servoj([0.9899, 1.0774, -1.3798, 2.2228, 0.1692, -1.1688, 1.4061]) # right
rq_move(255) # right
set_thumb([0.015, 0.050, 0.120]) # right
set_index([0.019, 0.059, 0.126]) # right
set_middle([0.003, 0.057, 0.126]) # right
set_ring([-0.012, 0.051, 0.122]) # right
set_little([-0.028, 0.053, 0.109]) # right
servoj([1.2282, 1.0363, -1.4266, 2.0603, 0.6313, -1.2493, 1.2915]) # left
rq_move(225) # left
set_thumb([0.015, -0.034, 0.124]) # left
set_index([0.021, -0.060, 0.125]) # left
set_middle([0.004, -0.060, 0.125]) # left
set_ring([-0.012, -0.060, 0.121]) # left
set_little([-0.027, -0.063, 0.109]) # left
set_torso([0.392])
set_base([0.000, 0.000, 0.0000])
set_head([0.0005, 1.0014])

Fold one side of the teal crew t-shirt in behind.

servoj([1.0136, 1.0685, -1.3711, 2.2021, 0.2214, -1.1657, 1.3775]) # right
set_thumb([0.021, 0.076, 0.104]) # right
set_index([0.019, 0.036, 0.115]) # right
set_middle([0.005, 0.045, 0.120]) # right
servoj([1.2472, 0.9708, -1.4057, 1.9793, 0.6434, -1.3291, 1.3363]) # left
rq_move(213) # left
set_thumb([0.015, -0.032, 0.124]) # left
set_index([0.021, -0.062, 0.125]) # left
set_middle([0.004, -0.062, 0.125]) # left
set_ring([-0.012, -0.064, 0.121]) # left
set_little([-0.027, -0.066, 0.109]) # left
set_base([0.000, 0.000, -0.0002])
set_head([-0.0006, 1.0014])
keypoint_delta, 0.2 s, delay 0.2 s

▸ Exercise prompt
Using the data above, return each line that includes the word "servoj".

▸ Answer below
servoj([0.9899, 1.0774, -1.3798, 2.2228, 0.1692, -1.1688, 1.4061]) # right
servoj([1.2282, 1.0363, -1.4266, 2.0603, 0.6313, -1.2493, 1.2915]) # left
servoj([1.0136, 1.0685, -1.3711, 2.2021, 0.2214, -1.1657, 1.3775]) # right
servoj([1.2472, 0.9708, -1.4057, 1.9793, 0.6434, -1.3291, 1.3363]) # left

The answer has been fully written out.